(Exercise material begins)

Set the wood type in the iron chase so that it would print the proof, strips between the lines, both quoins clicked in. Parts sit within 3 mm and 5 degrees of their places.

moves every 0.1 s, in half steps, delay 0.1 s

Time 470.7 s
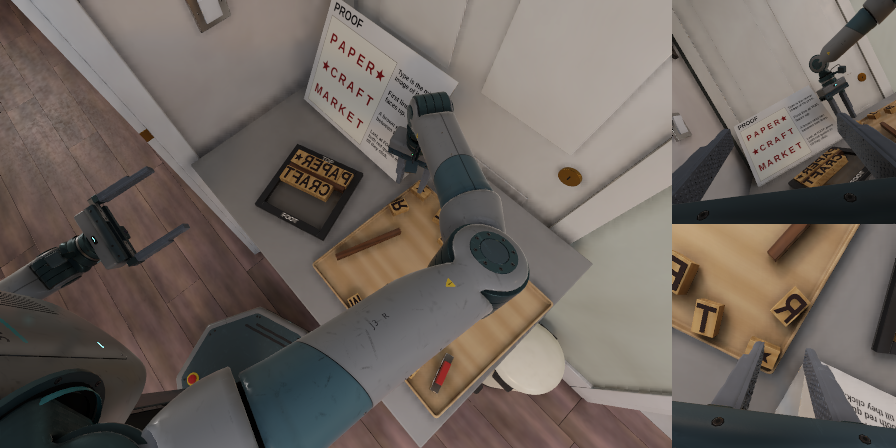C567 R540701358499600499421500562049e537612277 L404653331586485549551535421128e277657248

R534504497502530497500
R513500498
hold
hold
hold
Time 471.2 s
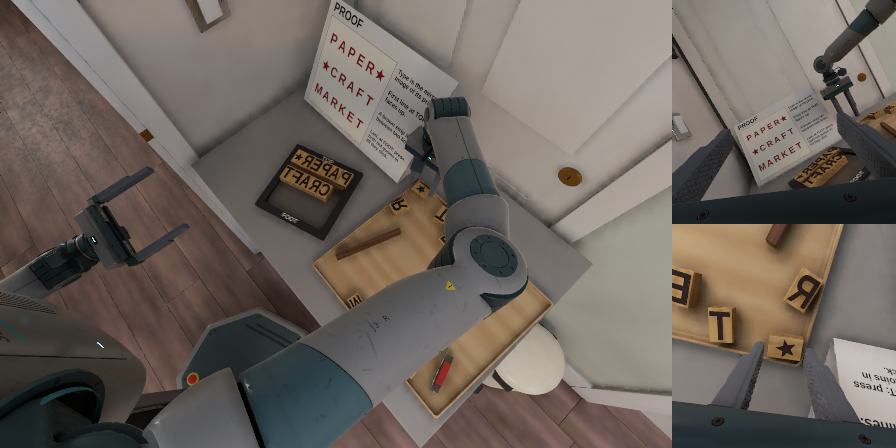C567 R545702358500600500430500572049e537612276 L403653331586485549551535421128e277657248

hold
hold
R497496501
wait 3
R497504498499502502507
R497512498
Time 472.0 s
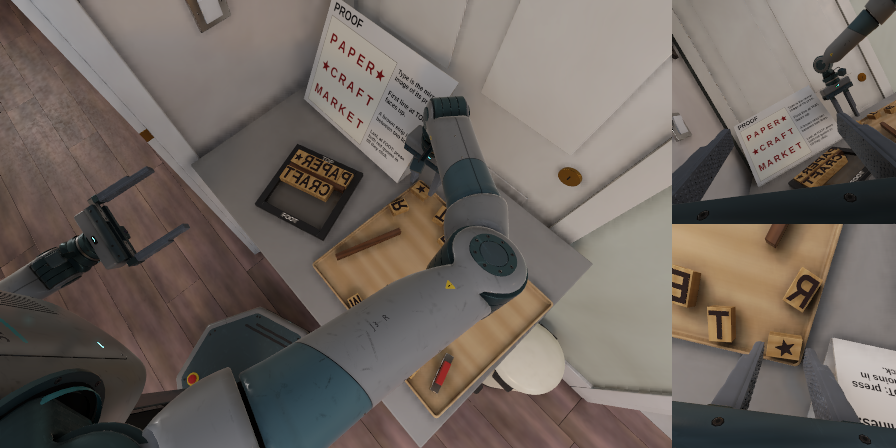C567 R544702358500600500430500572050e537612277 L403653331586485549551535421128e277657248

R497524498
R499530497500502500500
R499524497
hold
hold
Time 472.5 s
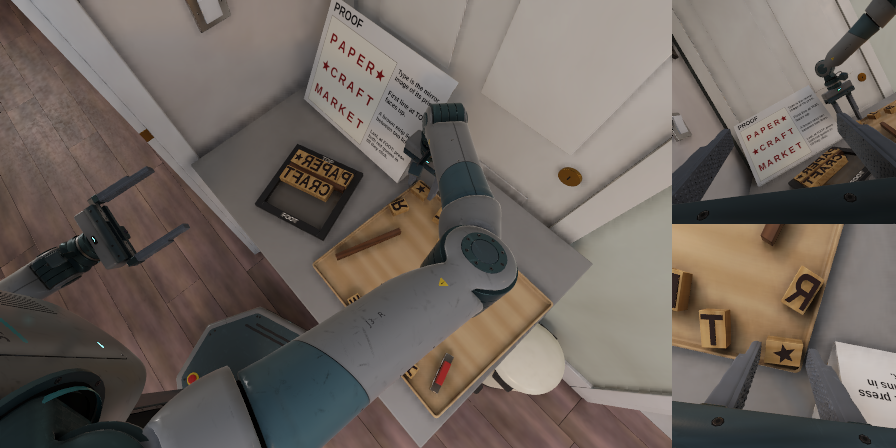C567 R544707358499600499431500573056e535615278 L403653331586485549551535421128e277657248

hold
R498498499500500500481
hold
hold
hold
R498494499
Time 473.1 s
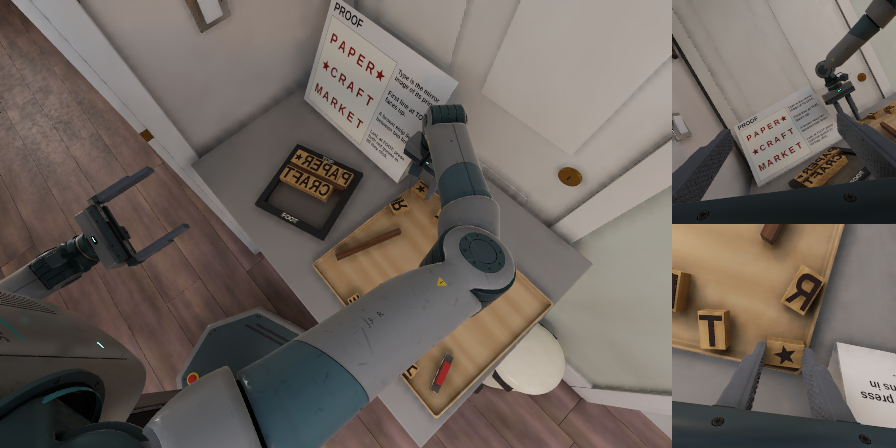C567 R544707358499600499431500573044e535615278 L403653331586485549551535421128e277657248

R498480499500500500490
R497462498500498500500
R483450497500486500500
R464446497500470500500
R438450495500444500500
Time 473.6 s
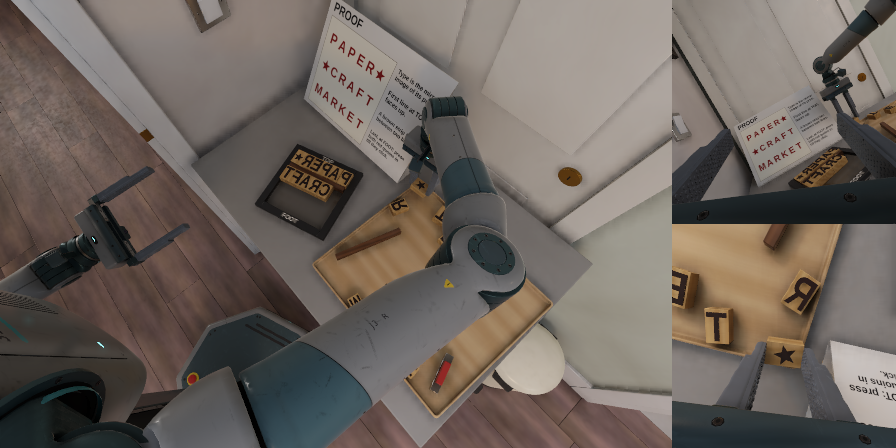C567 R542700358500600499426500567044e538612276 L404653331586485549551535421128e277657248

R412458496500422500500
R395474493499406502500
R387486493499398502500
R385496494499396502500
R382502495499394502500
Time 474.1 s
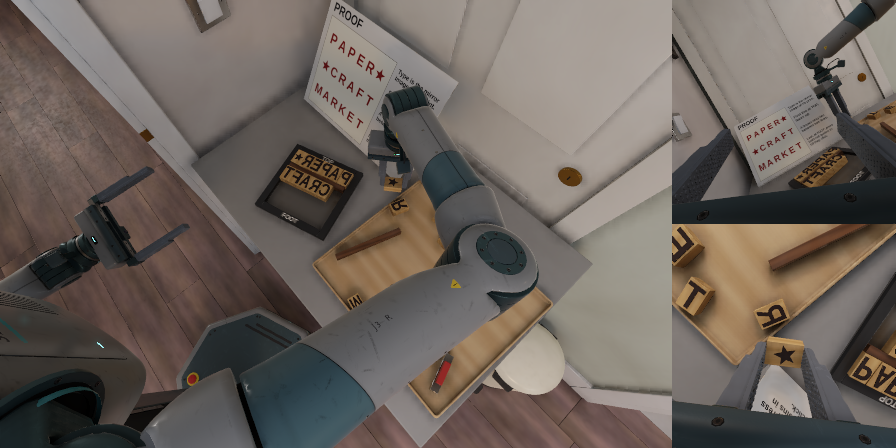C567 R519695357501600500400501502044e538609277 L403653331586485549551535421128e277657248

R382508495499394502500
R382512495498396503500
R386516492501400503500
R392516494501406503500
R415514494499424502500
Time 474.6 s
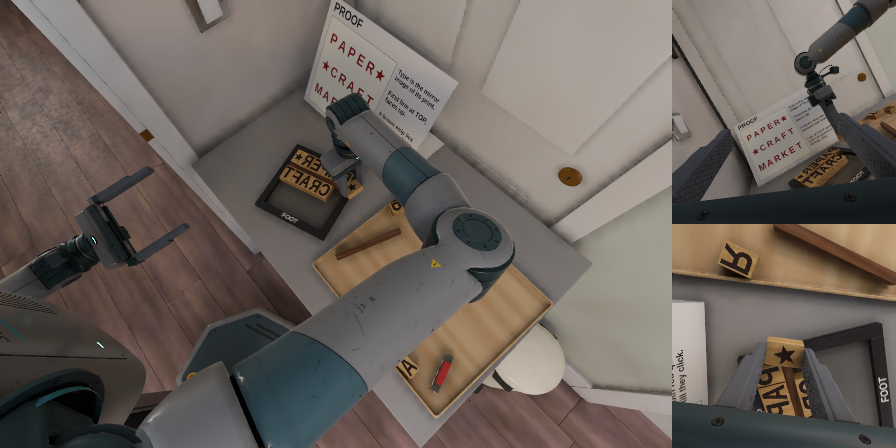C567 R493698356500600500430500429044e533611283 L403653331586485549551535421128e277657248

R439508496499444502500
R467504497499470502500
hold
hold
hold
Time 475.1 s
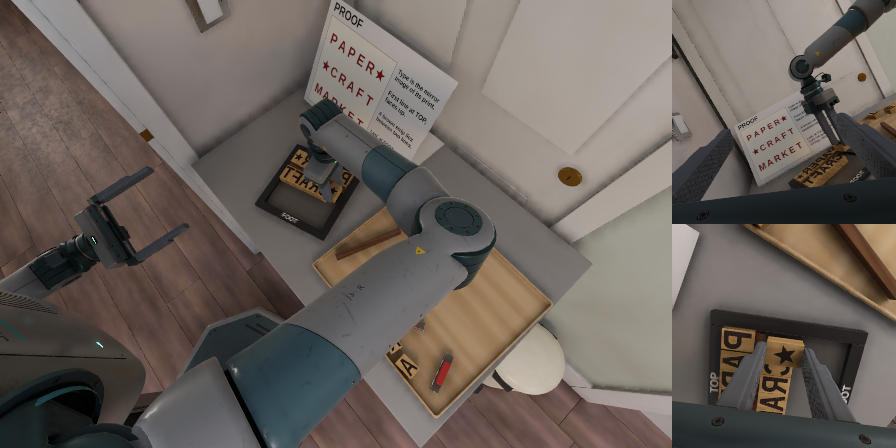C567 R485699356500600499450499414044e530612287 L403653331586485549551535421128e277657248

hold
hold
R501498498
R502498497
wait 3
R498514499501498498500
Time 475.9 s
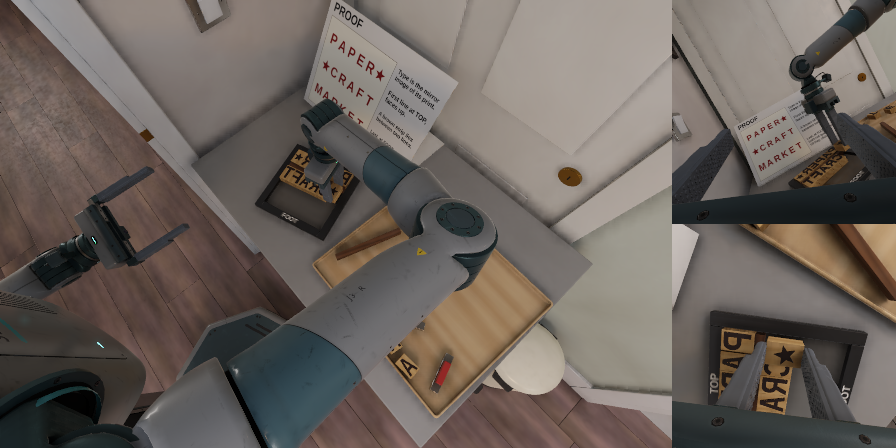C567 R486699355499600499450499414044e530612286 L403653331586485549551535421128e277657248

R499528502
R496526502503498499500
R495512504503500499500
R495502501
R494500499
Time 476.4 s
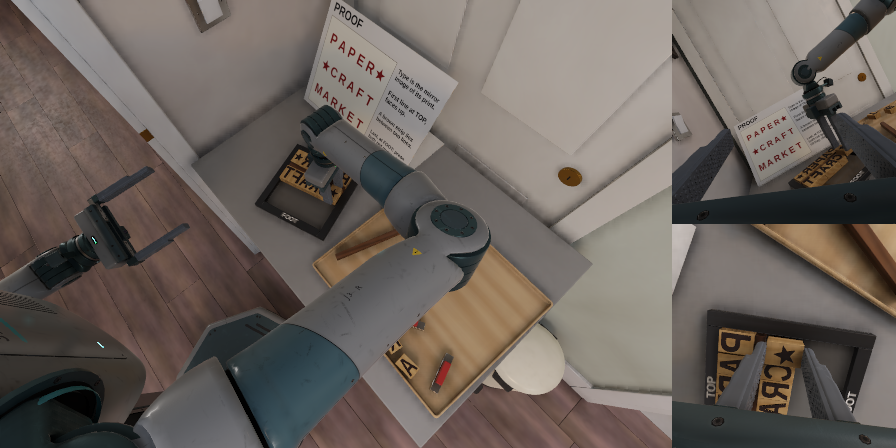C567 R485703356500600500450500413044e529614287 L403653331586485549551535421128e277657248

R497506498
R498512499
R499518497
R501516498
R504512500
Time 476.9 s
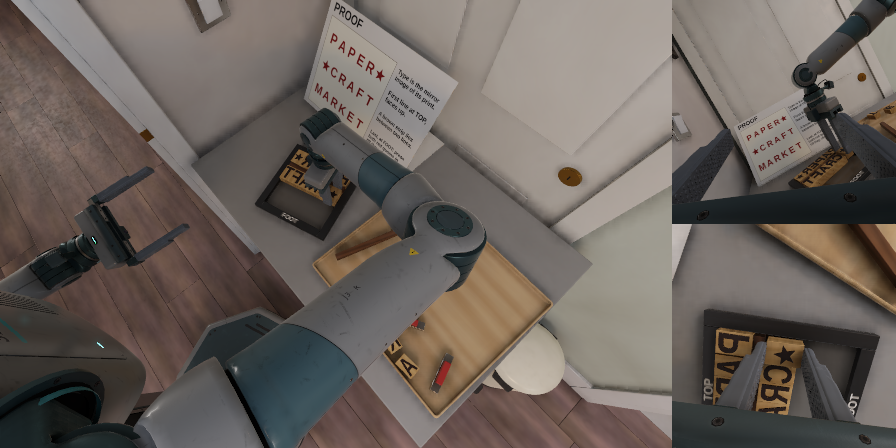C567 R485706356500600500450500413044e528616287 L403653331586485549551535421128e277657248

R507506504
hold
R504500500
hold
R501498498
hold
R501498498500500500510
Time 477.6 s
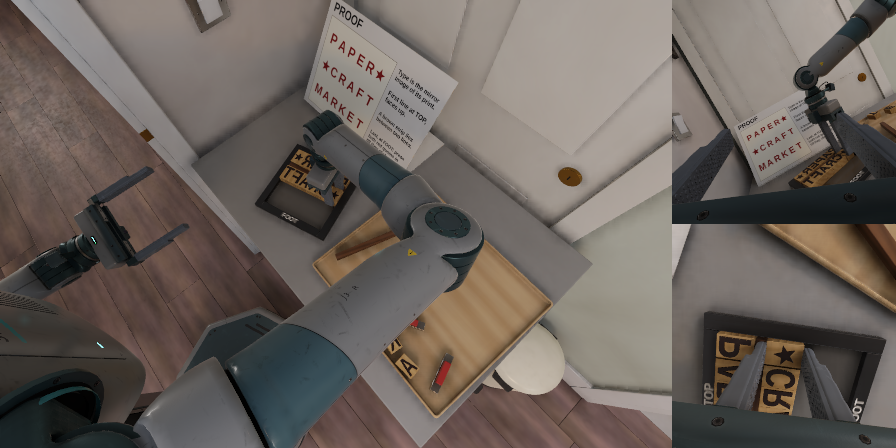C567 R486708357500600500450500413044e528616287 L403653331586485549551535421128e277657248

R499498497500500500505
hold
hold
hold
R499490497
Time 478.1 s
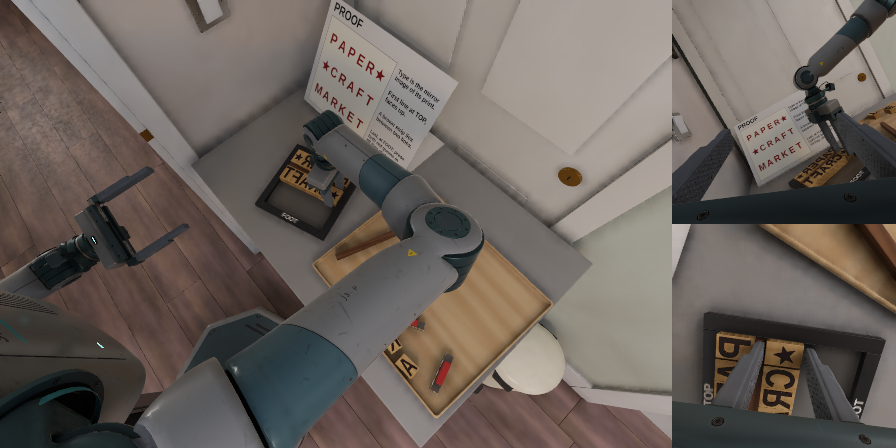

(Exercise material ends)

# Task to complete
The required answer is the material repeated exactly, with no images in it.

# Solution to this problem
Set the wood type in the iron chase so that it would print the proof, strips between the lines, both quoins clicked in. Parts sit within 3 mm and 5 degrees of their places.

moves every 0.1 s, in half steps, delay 0.1 s

Time 470.7 s
C567 R540701358499600499421500562049e537612277 L404653331586485549551535421128e277657248

R534504497502530497500
R513500498
hold
hold
hold
Time 471.2 s
C567 R545702358500600500430500572049e537612276 L403653331586485549551535421128e277657248

hold
hold
R497496501
wait 3
R497504498499502502507
R497512498
Time 472.0 s
C567 R544702358500600500430500572050e537612277 L403653331586485549551535421128e277657248

R497524498
R499530497500502500500
R499524497
hold
hold
Time 472.5 s
C567 R544707358499600499431500573056e535615278 L403653331586485549551535421128e277657248

hold
R498498499500500500481
hold
hold
hold
R498494499
Time 473.1 s
C567 R544707358499600499431500573044e535615278 L403653331586485549551535421128e277657248

R498480499500500500490
R497462498500498500500
R483450497500486500500
R464446497500470500500
R438450495500444500500
Time 473.6 s
C567 R542700358500600499426500567044e538612276 L404653331586485549551535421128e277657248

R412458496500422500500
R395474493499406502500
R387486493499398502500
R385496494499396502500
R382502495499394502500
Time 474.1 s
C567 R519695357501600500400501502044e538609277 L403653331586485549551535421128e277657248

R382508495499394502500
R382512495498396503500
R386516492501400503500
R392516494501406503500
R415514494499424502500
Time 474.6 s
C567 R493698356500600500430500429044e533611283 L403653331586485549551535421128e277657248

R439508496499444502500
R467504497499470502500
hold
hold
hold
Time 475.1 s
C567 R485699356500600499450499414044e530612287 L403653331586485549551535421128e277657248

hold
hold
R501498498
R502498497
wait 3
R498514499501498498500
Time 475.9 s
C567 R486699355499600499450499414044e530612286 L403653331586485549551535421128e277657248

R499528502
R496526502503498499500
R495512504503500499500
R495502501
R494500499
Time 476.4 s
C567 R485703356500600500450500413044e529614287 L403653331586485549551535421128e277657248

R497506498
R498512499
R499518497
R501516498
R504512500
Time 476.9 s
C567 R485706356500600500450500413044e528616287 L403653331586485549551535421128e277657248

R507506504
hold
R504500500
hold
R501498498
hold
R501498498500500500510
Time 477.6 s
C567 R486708357500600500450500413044e528616287 L403653331586485549551535421128e277657248

R499498497500500500505
hold
hold
hold
R499490497
Time 478.1 s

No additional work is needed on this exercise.